Hosanna wołane w cierpieniu

Każdy czas ma swoje radości i trudy. W Jezusie możemy doświadczać mocy Boga, która daje niezachwianą nadzieję na lepsze jutro. W warunkach epidemii trudno o eksplozję spontanicznej radości.

Realia, w których się znaleźliśmy tak niespodziewanie, okazują się być niczym niezawinionym uciskiem. Chyba nikt z nas nie planował spędzić tegorocznych świąt w domu. Zamiast radosnej procesji w Niedzielę Palmową zostaje oglądanie Mszy św. w telewizji lub internecie. W miejsce celebracji Wielkiego Tygodnia przyjdzie nam w skupieniu, w domowych czterech kątach przygotować ducha do Niedzieli Zmartwychwstania.

Wielu z nas kilka tygodni temu śpiewało „posypmy głowy popiołem” na znak rozpoczęcia okresu umartwienia i pokuty. Mija zaledwie pięć tygodni. Bóg w wielu znakach przypomina o sobie. Post od wychodzenia z domu, swobodnych spacerów, niezmąconych rozmów w kolejkach staje się przytłaczający i uciążliwy. A w nas coraz więcej obaw o jutro. Niepewności tego, czego mamy się spodziewać. Bóg w obecnej sytuacji urządził nam mistrzowskie rekolekcje. Znalazł sposób, by się zatrzymać i zobaczyć, dokąd i jak idziemy.
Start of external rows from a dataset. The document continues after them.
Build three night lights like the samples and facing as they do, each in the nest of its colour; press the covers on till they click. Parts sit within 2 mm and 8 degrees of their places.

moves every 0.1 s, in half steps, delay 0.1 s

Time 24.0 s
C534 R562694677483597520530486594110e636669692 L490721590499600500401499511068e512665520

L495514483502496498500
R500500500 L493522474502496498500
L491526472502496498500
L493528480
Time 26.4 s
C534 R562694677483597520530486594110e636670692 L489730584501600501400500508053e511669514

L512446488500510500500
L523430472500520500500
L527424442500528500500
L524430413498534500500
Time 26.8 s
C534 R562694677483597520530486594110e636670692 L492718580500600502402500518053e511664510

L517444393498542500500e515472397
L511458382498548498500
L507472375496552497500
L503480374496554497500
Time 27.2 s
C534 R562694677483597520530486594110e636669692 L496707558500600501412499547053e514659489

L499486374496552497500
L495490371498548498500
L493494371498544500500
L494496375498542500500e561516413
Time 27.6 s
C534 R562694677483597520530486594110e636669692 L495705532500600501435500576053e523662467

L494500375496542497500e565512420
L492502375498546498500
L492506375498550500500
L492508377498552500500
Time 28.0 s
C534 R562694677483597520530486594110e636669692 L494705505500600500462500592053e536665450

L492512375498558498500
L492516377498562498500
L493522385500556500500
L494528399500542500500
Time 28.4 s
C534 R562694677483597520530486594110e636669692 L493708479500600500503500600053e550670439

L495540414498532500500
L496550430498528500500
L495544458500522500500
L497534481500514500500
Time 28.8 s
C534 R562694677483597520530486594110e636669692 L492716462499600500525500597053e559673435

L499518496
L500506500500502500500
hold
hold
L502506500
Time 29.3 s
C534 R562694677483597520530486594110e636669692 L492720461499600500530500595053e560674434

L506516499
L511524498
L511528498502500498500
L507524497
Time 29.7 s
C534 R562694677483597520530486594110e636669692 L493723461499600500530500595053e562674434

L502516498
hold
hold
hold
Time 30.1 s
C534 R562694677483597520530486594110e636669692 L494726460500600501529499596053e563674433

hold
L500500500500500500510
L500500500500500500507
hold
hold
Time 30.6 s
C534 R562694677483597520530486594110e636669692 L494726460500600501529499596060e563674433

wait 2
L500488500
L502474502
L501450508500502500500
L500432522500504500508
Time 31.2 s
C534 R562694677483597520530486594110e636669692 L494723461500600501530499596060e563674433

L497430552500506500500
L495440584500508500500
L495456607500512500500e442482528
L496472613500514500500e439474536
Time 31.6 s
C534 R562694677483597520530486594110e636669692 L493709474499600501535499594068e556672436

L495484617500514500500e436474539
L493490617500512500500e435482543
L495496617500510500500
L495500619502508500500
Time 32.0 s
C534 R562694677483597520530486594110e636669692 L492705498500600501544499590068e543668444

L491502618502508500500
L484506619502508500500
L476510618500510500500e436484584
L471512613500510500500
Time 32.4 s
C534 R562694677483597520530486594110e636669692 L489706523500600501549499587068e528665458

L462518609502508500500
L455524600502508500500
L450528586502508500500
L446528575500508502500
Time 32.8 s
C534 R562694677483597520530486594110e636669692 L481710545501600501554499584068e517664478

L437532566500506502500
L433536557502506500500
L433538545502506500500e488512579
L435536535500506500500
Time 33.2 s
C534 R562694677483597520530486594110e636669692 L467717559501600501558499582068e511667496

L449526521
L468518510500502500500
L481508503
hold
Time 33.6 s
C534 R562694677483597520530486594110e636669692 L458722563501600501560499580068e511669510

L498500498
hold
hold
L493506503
Jakby na przekór realiom liturgia słowa wprowadzająca w Niedziele Palmową pokazuje nam lud cieszący się z wjazdu Jezusa do Jerozolimy. Euforia tłumu ma swoje źródło w realizujących się pragnieniach narodu. Przybył długo wyczekiwany Mesjasz. Ten, którego prorocy zapowiadali od setek lat. Radość z przybycia Mesjasza była tym większa, że zrodziła się realna nadzieja na wyzwolenie spod ucisku Rzymian, pod którym znajdowali się Żydzi. „Hosanna Synowi Dawida! Błogosławiony Ten, który przychodzi w imię Pańskie! Hosanna na wysokościach!”. To wykrzyczane pośród doświadczeń trudnej codzienności „hosanna” było znakiem nadziei na lepsze jutro.

Potrzeba nam Zbawiciela

Pod tym względem bardzo blisko nam do ludzi zebranych tamtego dnia w Jerozolimie. W wielkim ucisku, trudnościach potrzebujemy Tego, który da nam ulgę i wybawienie od dźwiganych ciężarów. Tylko w Jezusie możemy znaleźć ukojenie w niepokojach, doświadczyć uzdrawiającej mocy, zrozumieć to, co przeżywamy, przyjąć krzyż cierpienia oraz ostatecznie doświadczyć zbawienia – pojednania z Bogiem.

I choć przyjdą na nas trudne dni doświadczeń – jak na uczniów przeżywających Wielki Czwartek i dzień śmierci Jezusa – to nadzieja, której światło zabłysło przy Chrystusie, rozpromieniać będzie mroki ciemności, aż stanie się jasnym światłem poranka zmartwychwstania. Wtedy już nie będzie powierzchownej wesołkowatości, lecz głęboka radość płynąca od samego zmartwychwstałego Chrystusa.